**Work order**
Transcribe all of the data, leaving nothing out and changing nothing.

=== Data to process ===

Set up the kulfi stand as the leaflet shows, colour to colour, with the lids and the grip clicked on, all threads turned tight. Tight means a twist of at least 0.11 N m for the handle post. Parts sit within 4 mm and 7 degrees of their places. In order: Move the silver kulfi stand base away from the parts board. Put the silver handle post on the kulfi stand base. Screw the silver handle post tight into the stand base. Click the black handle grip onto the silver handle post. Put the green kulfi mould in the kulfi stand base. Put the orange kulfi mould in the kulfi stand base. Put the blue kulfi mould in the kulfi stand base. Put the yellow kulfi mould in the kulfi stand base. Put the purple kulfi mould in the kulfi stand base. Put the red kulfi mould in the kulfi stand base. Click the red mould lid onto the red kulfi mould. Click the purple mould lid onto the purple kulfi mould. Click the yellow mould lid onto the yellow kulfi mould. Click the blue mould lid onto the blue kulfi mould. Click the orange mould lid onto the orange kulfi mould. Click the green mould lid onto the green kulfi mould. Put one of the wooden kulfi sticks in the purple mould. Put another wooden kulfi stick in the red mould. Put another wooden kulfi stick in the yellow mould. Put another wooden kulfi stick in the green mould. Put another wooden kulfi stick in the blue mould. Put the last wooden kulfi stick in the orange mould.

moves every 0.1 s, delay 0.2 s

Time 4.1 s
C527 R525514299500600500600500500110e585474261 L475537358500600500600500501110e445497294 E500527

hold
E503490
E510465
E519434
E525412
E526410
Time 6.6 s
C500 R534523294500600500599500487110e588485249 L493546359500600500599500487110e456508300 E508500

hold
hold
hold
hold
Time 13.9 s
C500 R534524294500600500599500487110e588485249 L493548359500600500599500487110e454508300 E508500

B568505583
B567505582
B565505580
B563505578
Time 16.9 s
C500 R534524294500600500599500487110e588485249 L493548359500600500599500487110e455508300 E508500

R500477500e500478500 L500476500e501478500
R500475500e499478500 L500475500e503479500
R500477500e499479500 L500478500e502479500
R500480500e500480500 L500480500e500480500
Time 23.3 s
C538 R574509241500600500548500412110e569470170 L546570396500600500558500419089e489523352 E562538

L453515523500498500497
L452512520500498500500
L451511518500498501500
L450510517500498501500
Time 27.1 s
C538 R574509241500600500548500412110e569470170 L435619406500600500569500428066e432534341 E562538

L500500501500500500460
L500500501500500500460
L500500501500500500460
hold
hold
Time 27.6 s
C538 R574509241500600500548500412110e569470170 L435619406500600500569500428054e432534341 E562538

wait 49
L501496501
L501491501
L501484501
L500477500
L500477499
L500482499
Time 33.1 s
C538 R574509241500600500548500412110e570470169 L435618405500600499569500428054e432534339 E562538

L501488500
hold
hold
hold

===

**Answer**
Set up the kulfi stand as the leaflet shows, colour to colour, with the lids and the grip clicked on, all threads turned tight. Tight means a twist of at least 0.11 N m for the handle post. Parts sit within 4 mm and 7 degrees of their places. In order: Move the silver kulfi stand base away from the parts board. Put the silver handle post on the kulfi stand base. Screw the silver handle post tight into the stand base. Click the black handle grip onto the silver handle post. Put the green kulfi mould in the kulfi stand base. Put the orange kulfi mould in the kulfi stand base. Put the blue kulfi mould in the kulfi stand base. Put the yellow kulfi mould in the kulfi stand base. Put the purple kulfi mould in the kulfi stand base. Put the red kulfi mould in the kulfi stand base. Click the red mould lid onto the red kulfi mould. Click the purple mould lid onto the purple kulfi mould. Click the yellow mould lid onto the yellow kulfi mould. Click the blue mould lid onto the blue kulfi mould. Click the orange mould lid onto the orange kulfi mould. Click the green mould lid onto the green kulfi mould. Put one of the wooden kulfi sticks in the purple mould. Put another wooden kulfi stick in the red mould. Put another wooden kulfi stick in the yellow mould. Put another wooden kulfi stick in the green mould. Put another wooden kulfi stick in the blue mould. Put the last wooden kulfi stick in the orange mould.

moves every 0.1 s, delay 0.2 s

Time 4.1 s
C527 R525514299500600500600500500110e585474261 L475537358500600500600500501110e445497294 E500527

hold
E503490
E510465
E519434
E525412
E526410
Time 6.6 s
C500 R534523294500600500599500487110e588485249 L493546359500600500599500487110e456508300 E508500

hold
hold
hold
hold
Time 13.9 s
C500 R534524294500600500599500487110e588485249 L493548359500600500599500487110e454508300 E508500

B568505583
B567505582
B565505580
B563505578
Time 16.9 s
C500 R534524294500600500599500487110e588485249 L493548359500600500599500487110e455508300 E508500

R500477500e500478500 L500476500e501478500
R500475500e499478500 L500475500e503479500
R500477500e499479500 L500478500e502479500
R500480500e500480500 L500480500e500480500
Time 23.3 s
C538 R574509241500600500548500412110e569470170 L546570396500600500558500419089e489523352 E562538

L453515523500498500497
L452512520500498500500
L451511518500498501500
L450510517500498501500
Time 27.1 s
C538 R574509241500600500548500412110e569470170 L435619406500600500569500428066e432534341 E562538

L500500501500500500460
L500500501500500500460
L500500501500500500460
hold
hold
Time 27.6 s
C538 R574509241500600500548500412110e569470170 L435619406500600500569500428054e432534341 E562538

wait 49
L501496501
L501491501
L501484501
L500477500
L500477499
L500482499
Time 33.1 s
C538 R574509241500600500548500412110e570470169 L435618405500600499569500428054e432534339 E562538

L501488500
hold
hold
hold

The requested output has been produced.